Extractable lipids are sufficient to transfer the hypoinflammatory phenotype of the pcaA mutant. Murine bone marrow– derived macrophages were infected with wild-type Mtb (black bar) or ΔpcaA mutant Mtb (open bars) as in Fig. 2 A. Bacteria were either untreated (native), delipidated with petroleum ether (−lipid), delipidated and reconstituted with lipids from the same strain (−lipid + self), or delipidated and reconstituted with lipids from the opposite strain (−lipid + opposite). TNF levels after 24 h of infection are shown. *, P < 0.001.

Effects of pcaA modification of TDM on innate immune recognition by macrophages. (A) RAW 264.7 murine macrophage cell line or murine bone marrow–derived macrophages were stimulated with vehicle (stippled bar), or a monolayer of wild-type Mtb TDM (black bar), pcaA mutant TDM (open bar), or complemented mutant TDM (striped bar). TNF (ng/ml) in culture supernatants was measured 48 h after stimulation. *, P ≤ 0.001. ^#, P = 0.03. (B) RAW 264.7 cells were stimulated with indicated TDMs for 3 h, incubated for 3 h with Brefeldin A, and stained with monoclonal antibody to TNF. In the upper left plot, the shaded histogram is vehicle stimulated cells, whereas the open histogram is LPS-stimulated cells. Numbers above each plot are the percentage of TNF-positive and -negative cells using the gates established on unstimulated cells in the upper left panel. P < 0.01 for the comparison of WT versus ΔpcaA TDM by t test. (C) Dose response curve for TNF induction by wild-type TDM (triangle), ΔpcaA mutant TDM (square), or complemented TDM (circle) from RAW cells measured after 24 h of stimulation.

pcaA-dependent modification of extractable lipids mediates temporally restricted macrophage activation. (A) Requirement of pcaA for early proinflammatory activation of macrophages by Mtb infection. Murine bone marrow–derived macrophages were left uninfected (stippled bar), or infected with wild-type Mtb (black bars), ΔpcaA mutant Mtb (open bars), or the complemented ΔpcaA mutant (striped bars). At the indicated time points after infection, TNF (top), and IL-6 (bottom) levels were determined by ELISA of culture supernatants. The same experiments were performed with delipidated bacteria, pictured on the right side of A. *, P ≤ 0.01. (B) Temporal sequence of pcaA-dependent macrophage activation. Murine bone marrow–derived macrophages were infected as described in A and supernatants were removed and replaced with fresh media every 24 h. Supernatants from the indicated time periods were assayed for TNF by ELISA. Stippled bar is uninfected, black bar is wild-type Mtb, and white bar is ΔpcaA mutant infected. **, P < 0.001. (C) Effect of pcaA on intracellular replication of Mtb in macrophages. Bone marrow–derived macrophages from wild-type C57BL/6 mice (WT) or TNF-deficient mice (TNF^−/−) were infected with wild-type Mtb (black bars) or the ΔpcaA mutant (open bars) and intracellular bacterial titers were determined at the indicated time points. ^#, P = 0.02.

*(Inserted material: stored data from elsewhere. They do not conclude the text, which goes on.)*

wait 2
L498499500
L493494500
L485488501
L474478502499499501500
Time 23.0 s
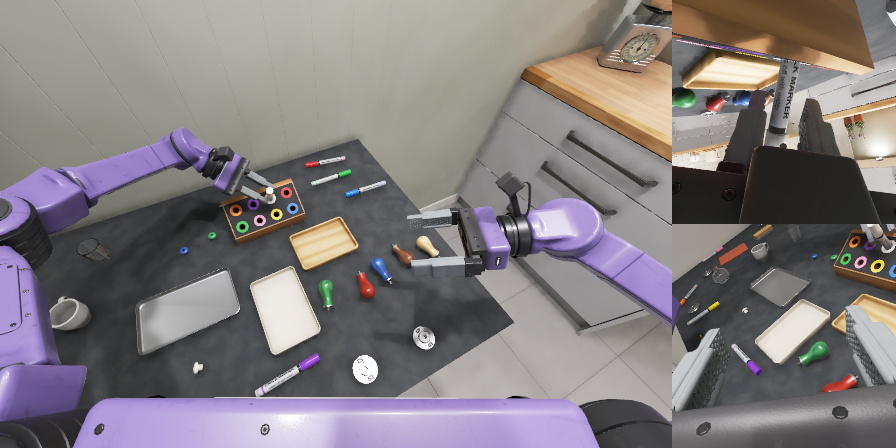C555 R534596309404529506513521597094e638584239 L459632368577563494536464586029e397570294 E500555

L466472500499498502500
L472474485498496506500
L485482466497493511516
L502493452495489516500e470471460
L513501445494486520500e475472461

Purification and characterization of wild-type and ΔpcaA mutant TDM. (A) Chemical structure of TDM. (B) Thin layer chromatography of purified TDM from wild-type and ΔpcaA mutant M. tuberculosis developed with chloroform/methanol/water (90:10:1, vol/vol/vol). (C) Mycolate subclass analysis of TDM from wild-type and pcaA mutant strains. ¹⁴C-labeled TDM-derived mycolates were analyzed by high performance thin layer chromatography developed by running three times with hexane/ethyl acetate (95:5, vol/vol). Mycolate subclasses (α, methoxy, and ketomycolates) are labeled with arrowheads.

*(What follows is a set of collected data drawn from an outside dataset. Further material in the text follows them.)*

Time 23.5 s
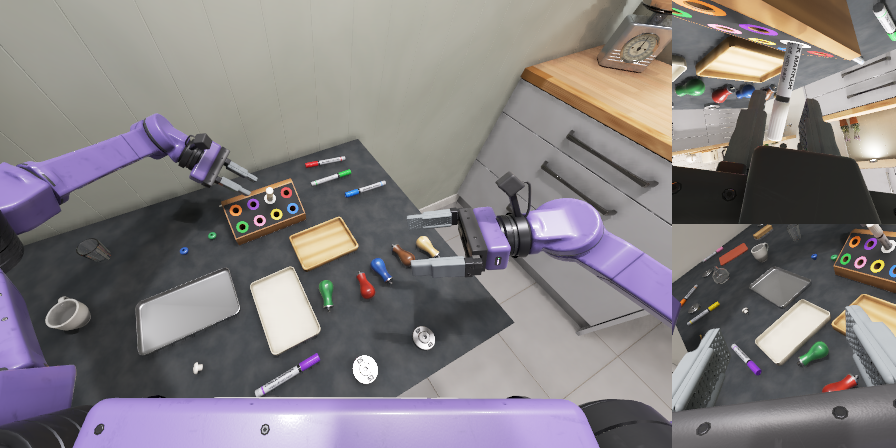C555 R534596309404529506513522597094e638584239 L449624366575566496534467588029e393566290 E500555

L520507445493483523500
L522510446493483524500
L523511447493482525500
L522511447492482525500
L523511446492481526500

Reduced pulmonary granuloma formation by ΔpcaA TDM in mice. C57BL/6 mice were injected intravenously with a water–oil–water emulsion of TDM purified from wild-type (two left panels) or ΔpcaA mutant (two right panels) Mtb at a dose of 300 μg per mouse. The histology of the lungs was examined at 7, 14, and 21 d after injection. The area of granulomatous inflammation was quantitated as described in Materials and methods and plotted against time. Diamonds represent wild-type TDM whereas squares represent ΔpcaA mutant TDM. *, P < 0.05.